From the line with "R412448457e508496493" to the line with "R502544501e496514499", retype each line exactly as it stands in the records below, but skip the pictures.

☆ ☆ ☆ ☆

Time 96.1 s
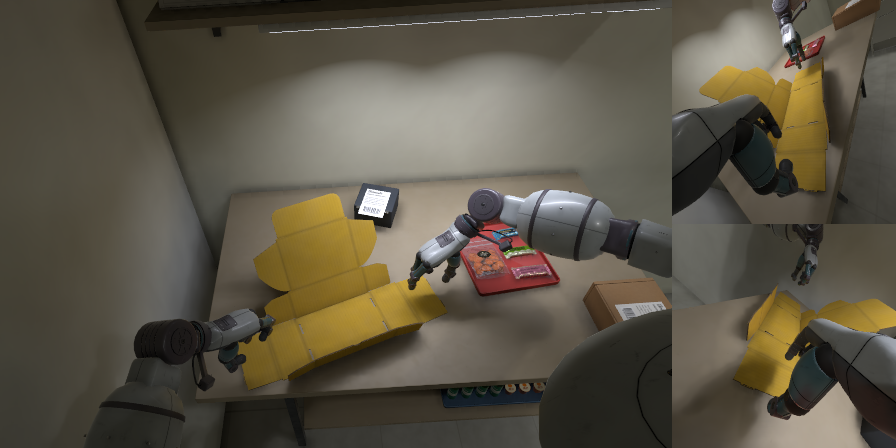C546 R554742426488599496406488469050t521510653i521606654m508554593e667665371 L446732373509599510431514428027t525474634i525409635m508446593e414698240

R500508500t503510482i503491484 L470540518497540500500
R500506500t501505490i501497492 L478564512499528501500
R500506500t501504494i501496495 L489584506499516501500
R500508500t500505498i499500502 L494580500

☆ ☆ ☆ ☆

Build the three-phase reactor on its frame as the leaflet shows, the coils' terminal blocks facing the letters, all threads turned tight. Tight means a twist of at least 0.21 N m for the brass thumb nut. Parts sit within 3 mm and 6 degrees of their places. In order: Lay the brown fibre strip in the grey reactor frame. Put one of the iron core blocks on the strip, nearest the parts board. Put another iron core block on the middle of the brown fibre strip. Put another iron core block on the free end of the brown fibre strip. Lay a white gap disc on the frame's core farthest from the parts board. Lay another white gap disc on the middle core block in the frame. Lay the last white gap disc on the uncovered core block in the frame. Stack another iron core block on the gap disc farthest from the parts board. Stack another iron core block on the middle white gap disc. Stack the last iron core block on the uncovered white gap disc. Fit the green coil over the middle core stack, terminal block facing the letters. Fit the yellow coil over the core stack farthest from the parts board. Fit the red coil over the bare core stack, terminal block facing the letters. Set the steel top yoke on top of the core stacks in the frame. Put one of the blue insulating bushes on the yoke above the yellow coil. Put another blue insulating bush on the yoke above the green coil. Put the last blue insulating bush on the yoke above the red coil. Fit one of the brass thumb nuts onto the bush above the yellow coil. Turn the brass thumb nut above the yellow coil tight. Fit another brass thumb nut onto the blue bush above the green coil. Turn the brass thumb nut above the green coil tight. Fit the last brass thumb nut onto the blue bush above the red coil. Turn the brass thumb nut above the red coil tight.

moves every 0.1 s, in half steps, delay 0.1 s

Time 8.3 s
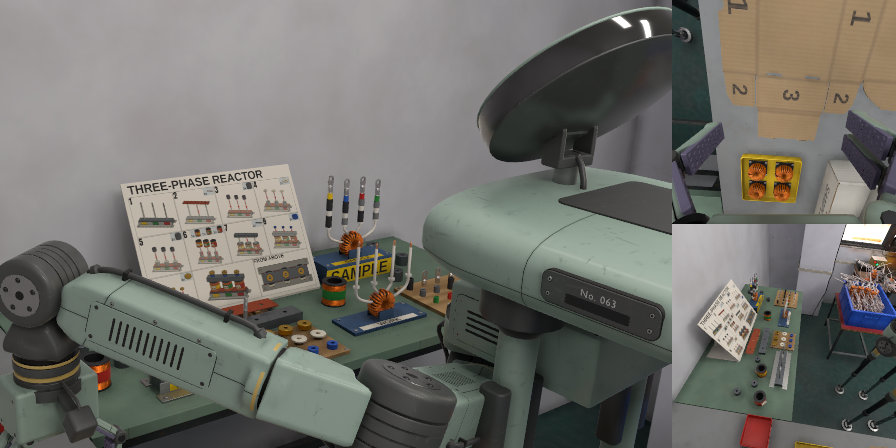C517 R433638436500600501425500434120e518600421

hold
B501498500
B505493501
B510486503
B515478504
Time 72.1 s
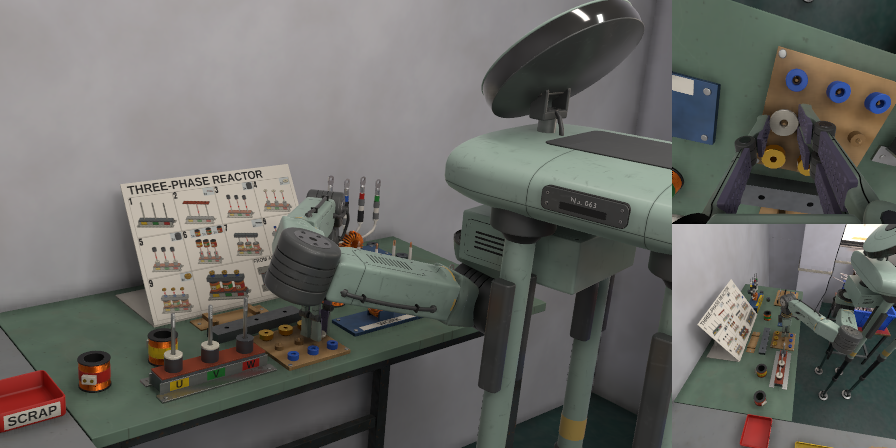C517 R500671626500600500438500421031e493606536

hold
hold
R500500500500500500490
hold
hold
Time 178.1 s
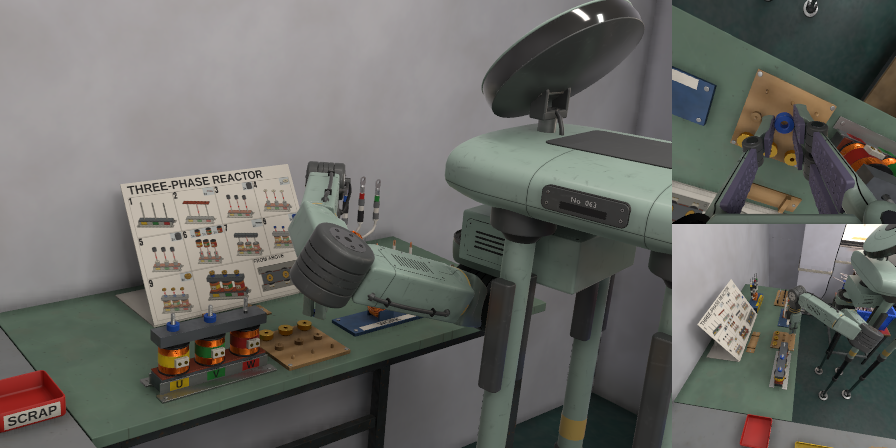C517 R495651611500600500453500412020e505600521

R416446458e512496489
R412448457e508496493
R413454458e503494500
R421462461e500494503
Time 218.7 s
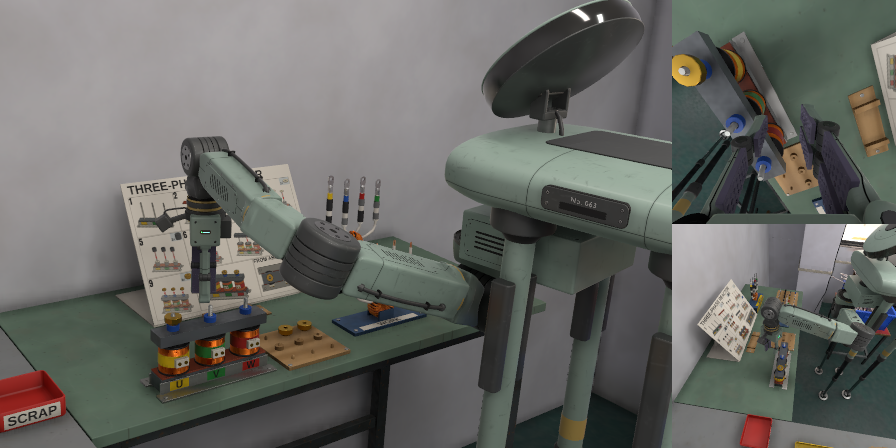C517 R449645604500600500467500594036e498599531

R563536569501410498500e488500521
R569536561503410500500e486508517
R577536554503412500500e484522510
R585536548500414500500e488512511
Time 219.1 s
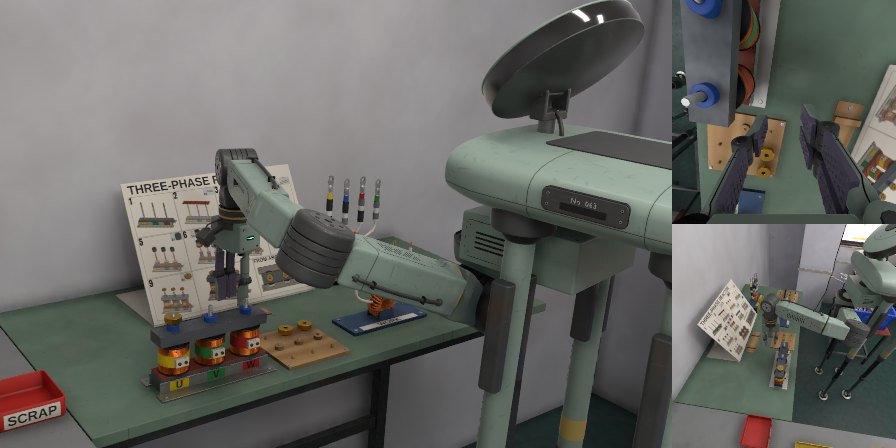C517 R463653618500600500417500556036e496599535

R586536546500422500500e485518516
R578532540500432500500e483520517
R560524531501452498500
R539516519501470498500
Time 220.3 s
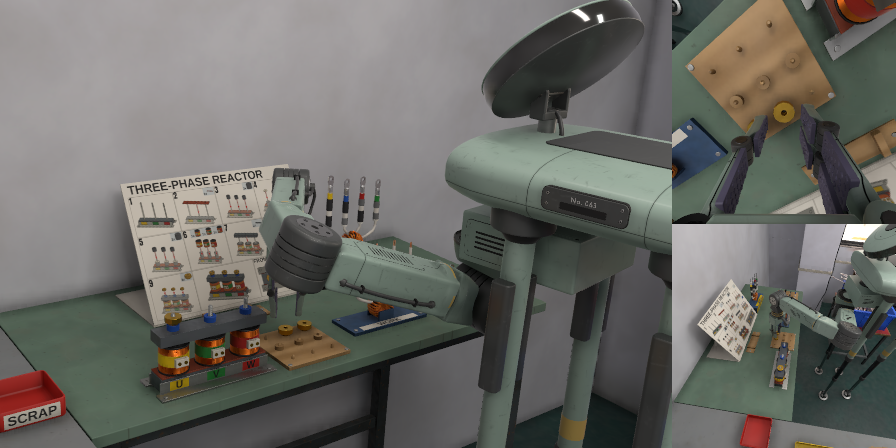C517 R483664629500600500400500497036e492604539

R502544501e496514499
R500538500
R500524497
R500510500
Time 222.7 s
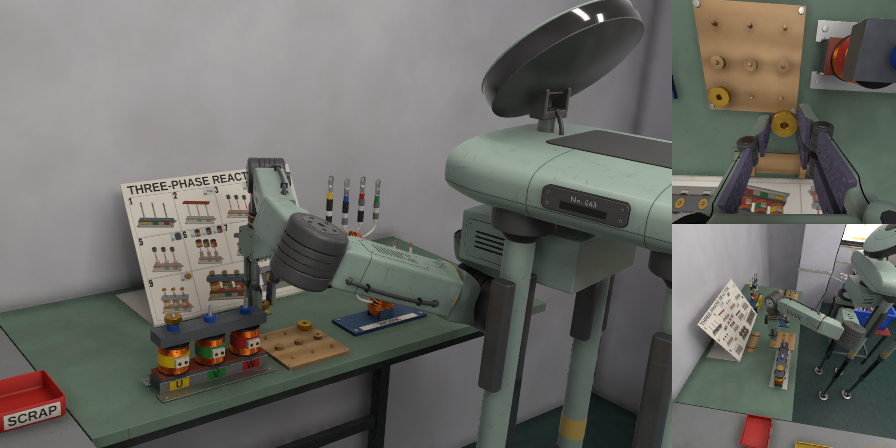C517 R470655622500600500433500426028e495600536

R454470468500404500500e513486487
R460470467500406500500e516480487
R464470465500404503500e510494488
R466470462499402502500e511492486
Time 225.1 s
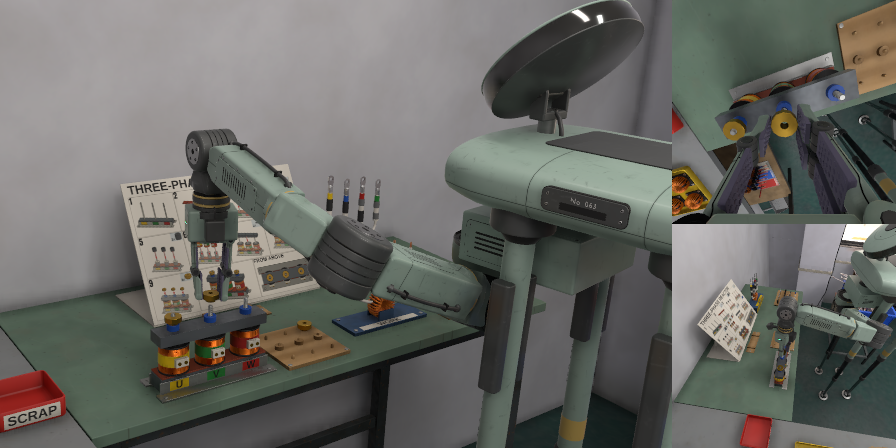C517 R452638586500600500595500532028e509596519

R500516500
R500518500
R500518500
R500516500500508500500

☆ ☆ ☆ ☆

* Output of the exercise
R412448457e508496493
R413454458e503494500
R421462461e500494503
Time 218.7 s
C517 R449645604500600500467500594036e498599531

R563536569501410498500e488500521
R569536561503410500500e486508517
R577536554503412500500e484522510
R585536548500414500500e488512511
Time 219.1 s
C517 R463653618500600500417500556036e496599535

R586536546500422500500e485518516
R578532540500432500500e483520517
R560524531501452498500
R539516519501470498500
Time 220.3 s
C517 R483664629500600500400500497036e492604539

R502544501e496514499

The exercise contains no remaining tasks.